A constrained principal coordinates analysis (CAP) of 16S rRNA bacterial microbiome data collected from the mussel species Cyclonaias asperata, Fusconaia cerina, Lampsilis ornata, and Obovaria unicolor as well as seston from the Sipsey River, AL, USA.
Bray-Curtis dissimilarity was used to separate samples by site differences in physicochemical parameters. Three measurements of each environmental parameter were recorded between June 9 and September 28, 2016. CAP identified surface water ammonium, porewater ammonium, surface phosphate, pore phosphate, and surface nitrite as the most critical factors of all the measured parameters and those factors were retained in a reduced model. Surface measurements were collected from the flowing water body and pore measurements were taken from pore water. A. Within the mussel gut samples, these physicochemical parameters explained very little variability, combining 7.9% across each of the first two axes. B. Within the seston samples, environmental chemistry explained 44.5% of bacterial compositional differences across the two axes.
Table 2.
Physicochemical data from six sites along the Sipsey River, AL, USA.
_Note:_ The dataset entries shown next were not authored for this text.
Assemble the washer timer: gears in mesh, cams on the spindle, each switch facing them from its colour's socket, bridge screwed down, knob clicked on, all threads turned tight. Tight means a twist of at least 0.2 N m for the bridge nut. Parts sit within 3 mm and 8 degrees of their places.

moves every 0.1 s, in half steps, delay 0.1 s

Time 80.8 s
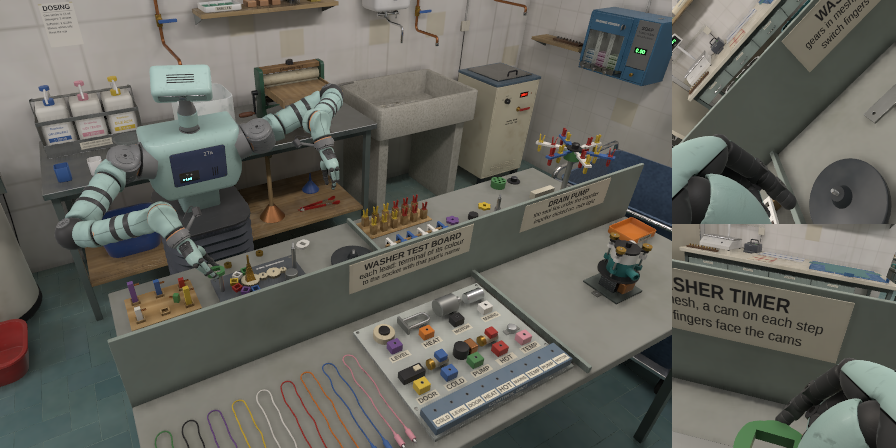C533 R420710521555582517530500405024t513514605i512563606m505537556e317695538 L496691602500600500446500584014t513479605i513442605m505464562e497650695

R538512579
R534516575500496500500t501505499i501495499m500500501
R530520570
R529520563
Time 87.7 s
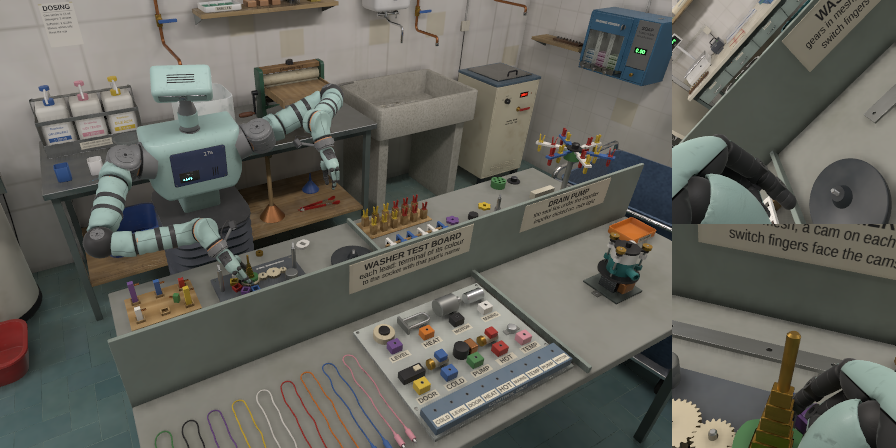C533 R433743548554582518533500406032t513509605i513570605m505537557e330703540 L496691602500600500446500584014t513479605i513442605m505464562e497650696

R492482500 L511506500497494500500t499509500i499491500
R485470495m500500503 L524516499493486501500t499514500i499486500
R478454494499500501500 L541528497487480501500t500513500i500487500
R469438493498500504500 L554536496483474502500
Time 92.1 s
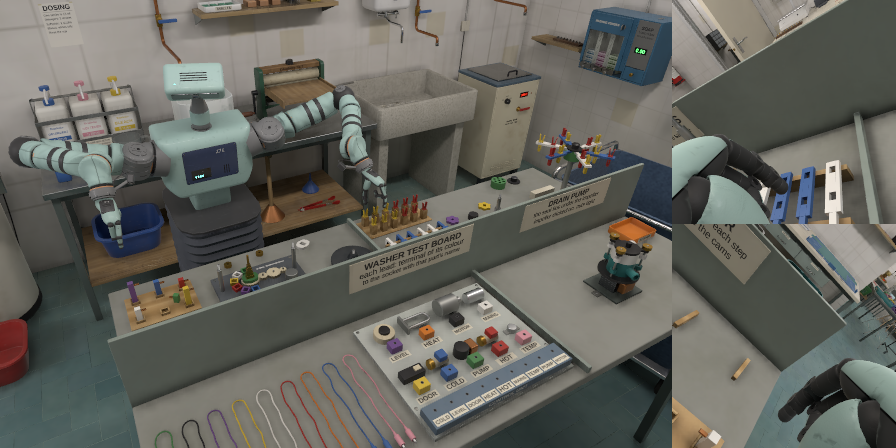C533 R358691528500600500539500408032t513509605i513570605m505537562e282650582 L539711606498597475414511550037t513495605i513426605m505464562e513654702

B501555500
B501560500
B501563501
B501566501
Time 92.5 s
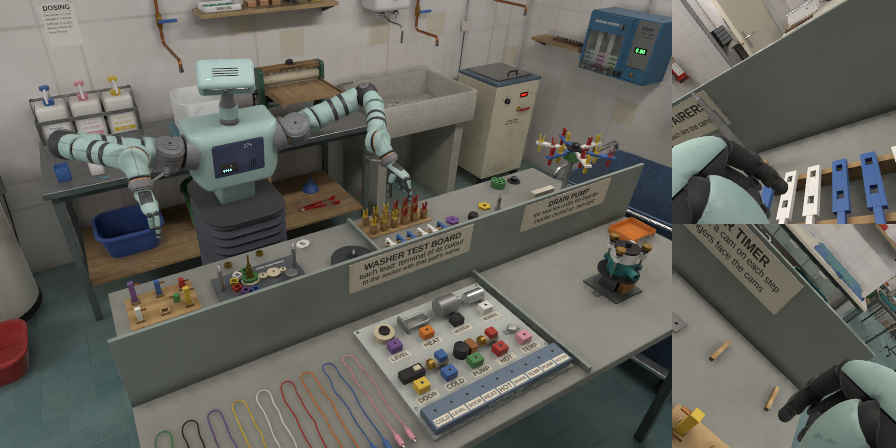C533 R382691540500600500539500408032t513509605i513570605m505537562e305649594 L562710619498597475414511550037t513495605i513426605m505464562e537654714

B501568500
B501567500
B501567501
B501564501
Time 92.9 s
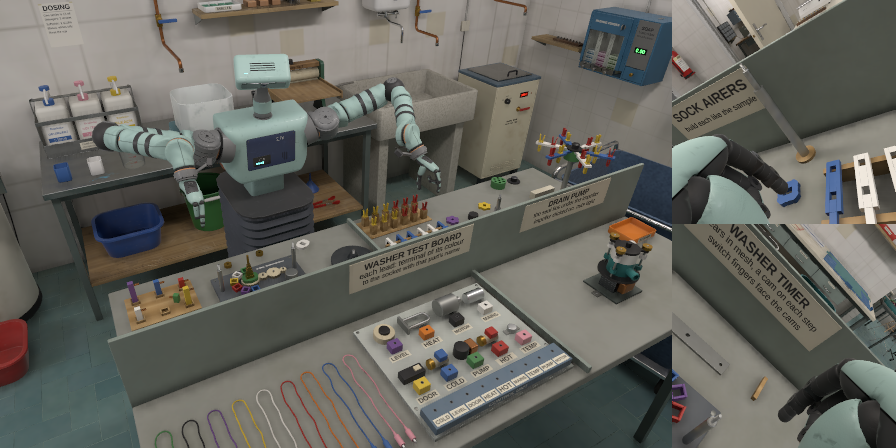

“Surface” measurements reflect readings from the water column and “pore” reflects porewater readings. Sites are ordered moving downstream and the distance from the first site is noted. Three measurements of each environmental parameter were recorded between June 9 and September 28, 2016. Data shown reflects the means of these three measurements and the standard error.